Personal information
- Full name: Caydn Beetham
- Born: 11 March 1982 (age 44)
- Original team: Oakleigh Chargers/Xavier College
- Draft: 9th, 1999 National draft
- Height: 183 cm (6 ft 0 in)
- Weight: 86 kg (190 lb)

Playing career^{1}
- Years: Club / Games (Goals)
- 2000–2002: St Kilda / 37 (9)
- ^{1} Playing statistics correct to the end of 2002.

= Caydn Beetham =

Australian rules footballer

Caydn Beetham (born 11 March 1982) is a former Australian rules footballer who played with St Kilda in the Australian Football League (AFL).

Beetham was a midfielder, taken at pick nine in the 1999 AFL draft from the Oakleigh Chargers in the TAC Cup.

He fell seriously ill in his first year with St Kilda but managed to make nine appearances in the second half of the season.

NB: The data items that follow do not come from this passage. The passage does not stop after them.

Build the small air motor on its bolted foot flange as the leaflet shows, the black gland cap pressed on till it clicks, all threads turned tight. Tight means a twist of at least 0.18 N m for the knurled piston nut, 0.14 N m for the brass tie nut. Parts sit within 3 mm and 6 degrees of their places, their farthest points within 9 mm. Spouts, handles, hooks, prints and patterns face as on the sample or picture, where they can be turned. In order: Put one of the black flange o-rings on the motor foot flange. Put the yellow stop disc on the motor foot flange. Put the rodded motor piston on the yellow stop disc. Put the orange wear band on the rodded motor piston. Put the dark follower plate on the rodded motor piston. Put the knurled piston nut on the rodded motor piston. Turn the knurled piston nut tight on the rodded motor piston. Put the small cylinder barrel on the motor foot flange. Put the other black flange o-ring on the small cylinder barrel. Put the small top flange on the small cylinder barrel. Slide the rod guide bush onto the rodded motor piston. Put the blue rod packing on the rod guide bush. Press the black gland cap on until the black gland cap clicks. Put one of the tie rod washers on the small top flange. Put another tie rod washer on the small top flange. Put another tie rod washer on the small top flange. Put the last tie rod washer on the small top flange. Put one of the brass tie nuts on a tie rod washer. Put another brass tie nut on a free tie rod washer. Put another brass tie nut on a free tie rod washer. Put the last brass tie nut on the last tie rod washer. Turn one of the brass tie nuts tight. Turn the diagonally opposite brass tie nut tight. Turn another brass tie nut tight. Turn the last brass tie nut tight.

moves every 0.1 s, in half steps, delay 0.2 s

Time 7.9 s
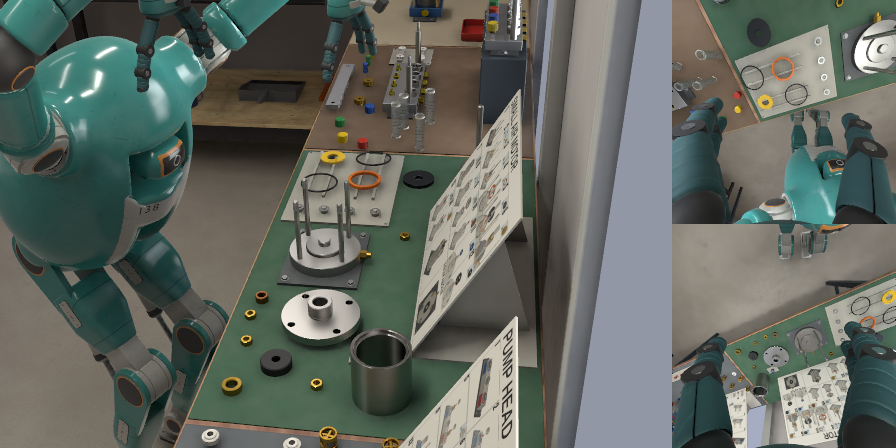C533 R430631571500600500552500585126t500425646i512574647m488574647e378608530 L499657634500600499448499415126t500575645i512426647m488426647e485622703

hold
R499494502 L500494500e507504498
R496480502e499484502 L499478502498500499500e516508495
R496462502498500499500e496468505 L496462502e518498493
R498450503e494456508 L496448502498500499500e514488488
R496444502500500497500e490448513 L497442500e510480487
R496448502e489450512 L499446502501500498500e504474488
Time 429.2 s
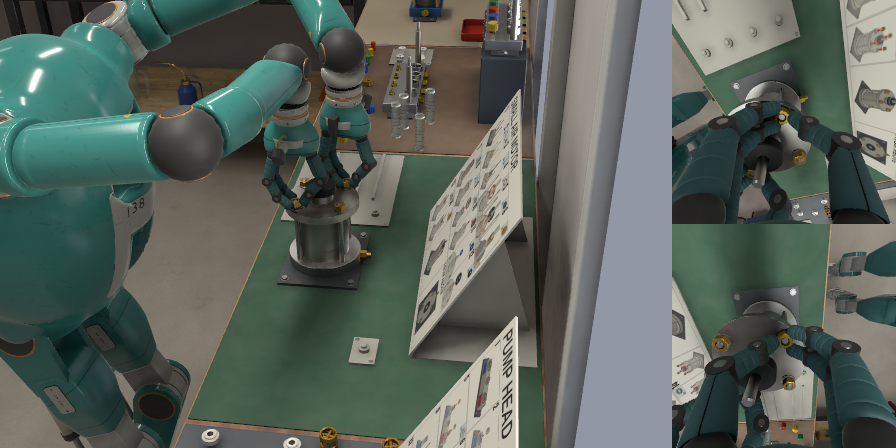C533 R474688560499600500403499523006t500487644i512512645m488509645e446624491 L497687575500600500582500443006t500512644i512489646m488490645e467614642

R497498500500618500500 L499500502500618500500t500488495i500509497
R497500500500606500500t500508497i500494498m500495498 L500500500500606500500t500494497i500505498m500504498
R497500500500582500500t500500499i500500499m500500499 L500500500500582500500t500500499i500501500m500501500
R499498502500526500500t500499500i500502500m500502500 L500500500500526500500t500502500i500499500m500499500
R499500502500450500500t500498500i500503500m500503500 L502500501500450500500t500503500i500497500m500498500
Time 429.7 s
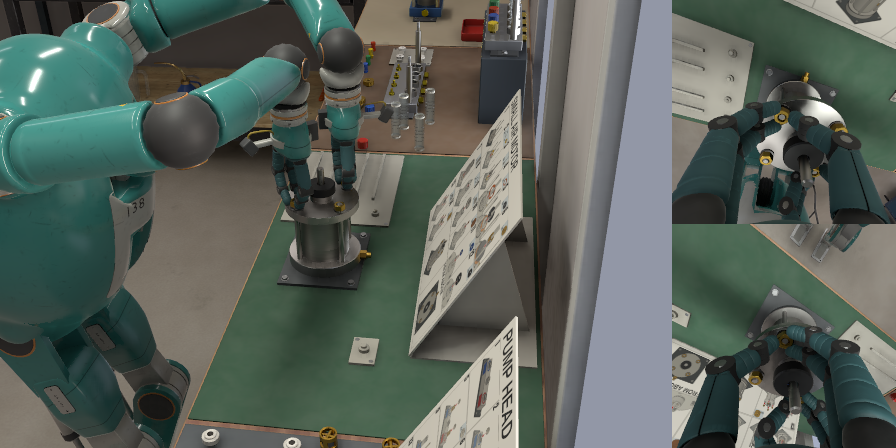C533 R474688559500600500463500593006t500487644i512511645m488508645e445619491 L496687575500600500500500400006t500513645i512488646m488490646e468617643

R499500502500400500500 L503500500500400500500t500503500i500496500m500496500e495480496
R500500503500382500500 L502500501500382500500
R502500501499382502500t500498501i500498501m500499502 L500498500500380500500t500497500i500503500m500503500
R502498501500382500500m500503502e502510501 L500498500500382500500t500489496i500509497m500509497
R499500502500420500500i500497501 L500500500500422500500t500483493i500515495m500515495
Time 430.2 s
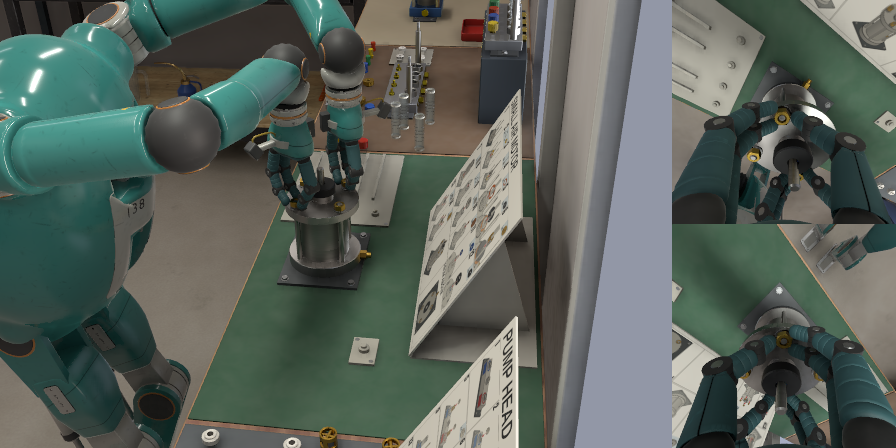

The following year, in round five, he was nominated for the 2001 AFL Rising Star award after amassing 23 disposals against Carlton, a performance that would also win him two Brownlow Medal votes. Beetham, who had Scheuermann's disease, played a total of 20 games that season and was St Kilda's fourth leading disposal getter.

In 2002 he struggled for form and at the end of the year announced a surprise retirement from AFL football.